We put an $X$ in the top, left-hand box as this is the ‘tens’ unit whenever it appears, so it does not affect whether the total is odd or even. We then filled in all the other boxes with an $E$. From looking at the rules for adding odd and even numbers, we found out that when all the boxes (except the top, left) have an even digit in them, the total will always be even.

They tried different combinations of odd and even numbers in their grids, and found:

if you have an odd number in the bottom, right hand box and then use one odd number and one even number for the other two boxes (top right and bottom left), it does not matter where they go as you will still get the same result.

Julian from the British School Manila in the Philippines used a more algebraic approach:

Let the four digits be $a$, $b$, $c$, $d$, arranged in the grid as follows:

$a$ $b$
$c$ $d$

Therefore the first horizontal number is $10a+b$, and the second horizontal
number would be $10c+d$.

The two vertical numbers are $10a+c$ and $10b+d$.
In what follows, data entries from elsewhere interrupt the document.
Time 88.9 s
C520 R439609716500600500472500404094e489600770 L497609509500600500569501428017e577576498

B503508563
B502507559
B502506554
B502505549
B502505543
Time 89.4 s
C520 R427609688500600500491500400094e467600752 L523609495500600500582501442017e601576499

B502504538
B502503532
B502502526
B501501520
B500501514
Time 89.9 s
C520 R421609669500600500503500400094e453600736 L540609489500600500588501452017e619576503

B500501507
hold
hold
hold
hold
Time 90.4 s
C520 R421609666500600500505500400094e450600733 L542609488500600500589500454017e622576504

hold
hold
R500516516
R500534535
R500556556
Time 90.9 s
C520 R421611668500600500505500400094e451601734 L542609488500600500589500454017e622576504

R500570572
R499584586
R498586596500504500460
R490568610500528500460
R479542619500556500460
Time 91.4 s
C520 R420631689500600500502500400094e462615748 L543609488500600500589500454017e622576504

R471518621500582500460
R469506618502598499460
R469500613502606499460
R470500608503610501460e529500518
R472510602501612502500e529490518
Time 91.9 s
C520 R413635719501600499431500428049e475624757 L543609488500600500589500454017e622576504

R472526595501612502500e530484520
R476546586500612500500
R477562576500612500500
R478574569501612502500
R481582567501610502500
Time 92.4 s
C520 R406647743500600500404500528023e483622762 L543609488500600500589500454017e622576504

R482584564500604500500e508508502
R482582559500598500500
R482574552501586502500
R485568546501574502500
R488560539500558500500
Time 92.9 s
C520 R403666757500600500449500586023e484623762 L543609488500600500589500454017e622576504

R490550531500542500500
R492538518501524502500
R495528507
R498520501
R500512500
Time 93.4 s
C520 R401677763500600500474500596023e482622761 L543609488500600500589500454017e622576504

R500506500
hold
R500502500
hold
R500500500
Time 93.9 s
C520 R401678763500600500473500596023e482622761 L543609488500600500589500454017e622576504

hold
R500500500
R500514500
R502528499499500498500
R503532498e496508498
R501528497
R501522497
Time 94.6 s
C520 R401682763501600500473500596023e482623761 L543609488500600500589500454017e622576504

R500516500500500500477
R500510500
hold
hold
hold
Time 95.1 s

The final sum of these four numbers would be $10a+b+10c+d+10a+c+10b+d$

Note that $10a+d$ is the two-digit number with first digit $a$ and second digit $d$.

$2(10a+d)$ will always be even. Even+Even=Even and Even+Odd=Odd, so if $11(b+c)$ is
even the total will be even, and if $11(b+c)$ is odd the total will be odd.
Now note $11$ times an odd number is an odd number, and $11$ times an even number is an even number, so if $b+c$ is even the total will be even, and if $b+c$ is odd the total will be odd.


The quick way to tell if it's even or odd is by adding the top right and bottom left number.

Lots of people, including George and Alex from Malet Lambert School, Ariz from Warren Primary School and Hazel Smith from Kings Norton Girls' School found some of the solutions making $200$:


$8$ $1$
$1$ $9$
$4$ $5$
$5$ $5$
$3$ $6$
$6$ $4$

Mitchell from St Mary's Greensborough found another solution:

$4$ $3$
$7$ $5$

Well done everyone!

Julian continued his algebraic approach to try and calculate the number of ways to make $200$:

Remember we have calculated that for numbers $a$, $b$, $c$, $d$, our total will be $2(10a+d)+11(b+c)$.

Suppose we are looking for a target of $200$: $2(10a+d)+11(b+c) = 200$.

Because $200$ is even, $b+c$ must be even (by the criterion from the first part of the question)

We know that $10a+d$ is a number between $0$ and $99$, so $2(10a+d)$ is between $0$ and $198$.

If $2(10a+d)+11(b+c) = 200$, by rearranging we can see $2(10a+d) = 200-11(b+c)$.  So we know that $200-11(b+c)$ is between $0$ and $198$.

By taking multiples of $11$ away from $200$, we can see that this restricts possible values for $b+c$ are $1$, $2$, $3$, $4$, $5$, $6$, $7$, $8$, $9$, $10$, $11$, $12$, $13$, $14$, $15$, $16$, $17$, and $18$. 

But we also know that $b+c$ must be even, so we can only have $b+c$ being $2$, $4$, $6$, $8$, $10$, $12$, $14$, $16$, and $18$.

Because $b+c$ determines the value of $10a+d$ and therefore $a$ and $d$, the number of different solutions where, e.g. $b+c =2$ are the number of different pairs of numbers we can find which add to $2$.

This means that there are a lot of solutions altogether...!


Julian also thought about the different totals between $0$ and $396$ he could make:

Because our total is $2(10a+d)+11(b+c)$, all numbers in the form $2x+11y$ can be made ($0\leq x \leq 99$, $0 \leq y \leq 18$).

The only sums that cannot be made are $1$, $3$, $5$, $7$,
and $9$.

Method: If the number is even, find any multiple of $11$ that is also
even (or if the number is odd, find a multiple of $11$ that is also odd), and is less than or equal to $198$ ($18 \times 11$) but bigger than your number. 
Take the difference between your number and this multiple of $11$, halve it and label the first digit of this number $a$, and the second $d$.

Divide your multiple of $1$1 by $11$ and label this $b+c$. Find any pair of numbers $b$ and $c$
that adds up to your value for $b+c$.
Finally put the numbers in the table like follows:

$a$ $b$
$c$ $d$

and you have a solution.

Well done!

Thank you to everyone who submitted a solution to this problem.